REYNARD, ALEXIS, frère convers de la Congrégation des Oblats de Marie-Immaculée et missionnaire, né à Castillon, diocèse de Nîmes, France, le 28 septembre 1828, fils d’Alexis-Joseph Reynard et de Victoire Dugas, décédé aux environs du 20 juillet 1875, près de la rivière House, affluent de la rivière Athabasca, T.-N.-O.
Alexis Reynard reçut une instruction primaire et travailla comme vigneron à la ferme paternelle. Il entra dans la Congrégation des oblats et prononça ses vœux le 9 mai 1852 ; on le désigna pour les missions de l’Athabasca en 1853. Les années 50 marquèrent, pour les missions oblates du Nord-Ouest, une période d’expansion qui fut couronnée par la fondation de la mission Saint-Cœur-de-Marie au fort Good Hope, sur le Mackenzie inférieur, non loin du cercle arctique.
Le frère Alexis travailla sous l’autorité de Mgr Vital-Justin Grandin*, de Mgr Henri Faraud* et de Mgr Isidore Clut*. Il acquit une grande habileté comme menuisier, maçon, voyageur et jardinier. C’est lui qui construisit au lac Athabasca tous les bâtiments de la mission de La Nativité (aujourd’hui Fort Chipewyan) et ceux de la mission Providence, située sur ce qui est aujourd’hui la route Mackenzie, dans les Territoires du Nord-Ouest, près de Yellowknife. En se chargeant de ces tâches, le frère Alexis permettait aux prêtres de se consacrer entièrement à leur ministère. Fort et vigoureux, il « possédait la douceur et la candeur d’un enfant ».
Depuis son entrée en communauté, le frère Alexis souhaitait ardemment devenir prêtre. Il fit souvent part de son désir à ses supérieurs mais sans grand succès au début. Il obtint enfin la permission d’étudier le latin avec le père Grandin, à La Nativité. Toutefois, sur le conseil de ses supérieurs, il abandonna finalement son projet. On en était venu à la conclusion, en 1861, que sa bonté elle-même l’empêcherait d’assumer la direction d’une mission. La frère Alexis en éprouva une déception cruelle.

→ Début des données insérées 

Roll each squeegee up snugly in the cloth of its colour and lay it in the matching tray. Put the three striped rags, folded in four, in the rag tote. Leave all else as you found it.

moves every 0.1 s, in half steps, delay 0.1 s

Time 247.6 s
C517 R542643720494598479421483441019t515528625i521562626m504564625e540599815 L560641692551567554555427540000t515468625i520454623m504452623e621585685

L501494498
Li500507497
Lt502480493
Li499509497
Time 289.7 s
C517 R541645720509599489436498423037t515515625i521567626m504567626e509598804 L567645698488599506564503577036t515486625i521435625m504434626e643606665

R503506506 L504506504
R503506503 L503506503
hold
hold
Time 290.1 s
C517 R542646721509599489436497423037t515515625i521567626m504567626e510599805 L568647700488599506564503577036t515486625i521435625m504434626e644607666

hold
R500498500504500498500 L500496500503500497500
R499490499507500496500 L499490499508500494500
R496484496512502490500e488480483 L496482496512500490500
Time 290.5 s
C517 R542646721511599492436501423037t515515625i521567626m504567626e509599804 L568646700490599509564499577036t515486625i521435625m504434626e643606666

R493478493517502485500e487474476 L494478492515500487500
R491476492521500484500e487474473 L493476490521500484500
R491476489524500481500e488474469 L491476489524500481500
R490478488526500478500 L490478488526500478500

Sa santé laissa à désirer pendant les dix dernières années de sa vie, mais il n’en continua pas moins à accomplir son rude travail et, en 1868 et 1869, il aida à la construction des établissements des sœurs grises à Providence. Il travailla ensuite à la mission de Notre-Dame-des-Victoires du lac la Biche, de 1870 à 1874.
Un nouveau groupe de sœurs grises quittèrent Saint-Boniface en 1875 pour se rendre à leurs maisons dans le Nord. De La Nativité, on leur envoya le frère Alexis qui devait s’occuper des moyens de transport et les conduire à destination, au nord du lac la Biche. Le frère voyageait avec deux familles métisses et une orpheline, Geneviève Duquette, que les religieuses envoyaient au lac la Biche. Un Métis d’ascendance iroquoise, Louis Lafrance, serviteur à La Nativité, leur servait de guide. Il se donnait pour bon catholique mais possédait un caractère violent et vindicatif ; même le frère Alexis l’avait déjà réprimandé.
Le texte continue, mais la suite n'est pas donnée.